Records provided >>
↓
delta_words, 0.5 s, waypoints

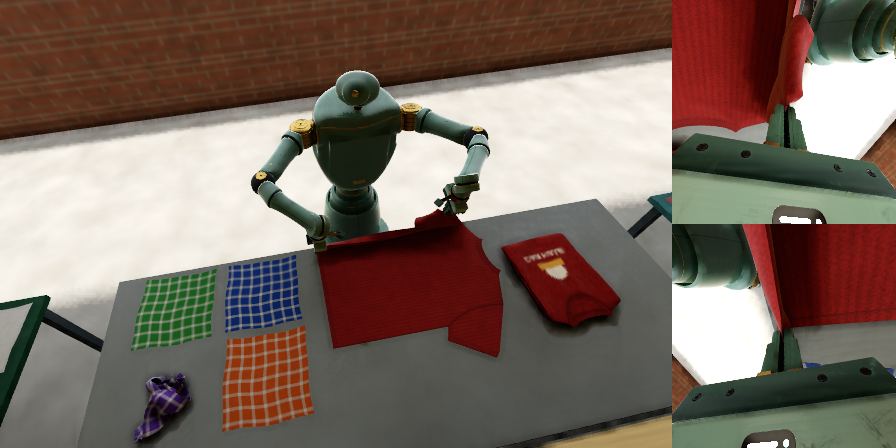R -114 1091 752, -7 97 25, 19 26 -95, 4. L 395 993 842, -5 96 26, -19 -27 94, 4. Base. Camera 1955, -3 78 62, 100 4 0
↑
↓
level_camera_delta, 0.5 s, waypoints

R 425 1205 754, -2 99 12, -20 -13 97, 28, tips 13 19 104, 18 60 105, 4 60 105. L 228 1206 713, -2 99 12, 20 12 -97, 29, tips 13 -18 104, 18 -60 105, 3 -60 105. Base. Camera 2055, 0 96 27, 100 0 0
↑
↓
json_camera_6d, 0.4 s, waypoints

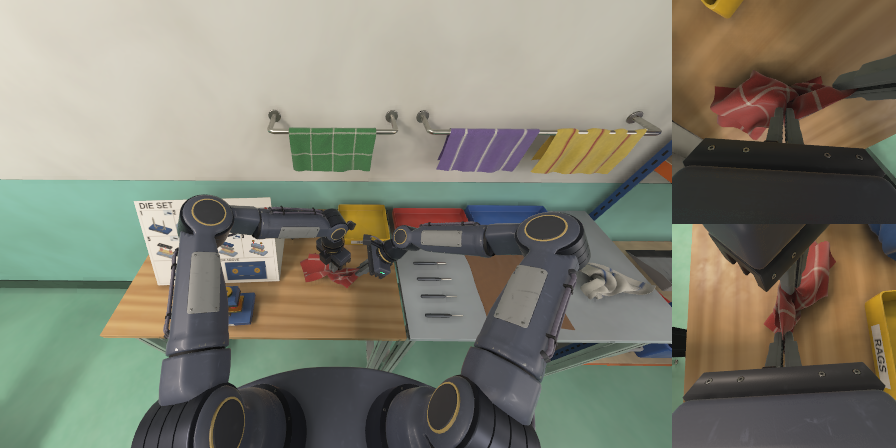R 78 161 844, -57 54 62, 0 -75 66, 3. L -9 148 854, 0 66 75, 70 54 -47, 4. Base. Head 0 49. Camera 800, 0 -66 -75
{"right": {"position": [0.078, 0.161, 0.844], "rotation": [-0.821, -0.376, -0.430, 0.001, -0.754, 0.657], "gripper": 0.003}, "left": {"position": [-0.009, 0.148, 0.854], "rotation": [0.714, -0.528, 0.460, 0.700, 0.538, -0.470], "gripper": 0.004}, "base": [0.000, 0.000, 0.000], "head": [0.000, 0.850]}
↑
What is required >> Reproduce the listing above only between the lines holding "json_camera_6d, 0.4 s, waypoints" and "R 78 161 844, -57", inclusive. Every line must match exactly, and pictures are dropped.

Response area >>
json_camera_6d, 0.4 s, waypoints

R 78 161 844, -57 54 62, 0 -75 66, 3. L -9 148 854, 0 66 75, 70 54 -47, 4. Base. Head 0 49. Camera 800, 0 -66 -75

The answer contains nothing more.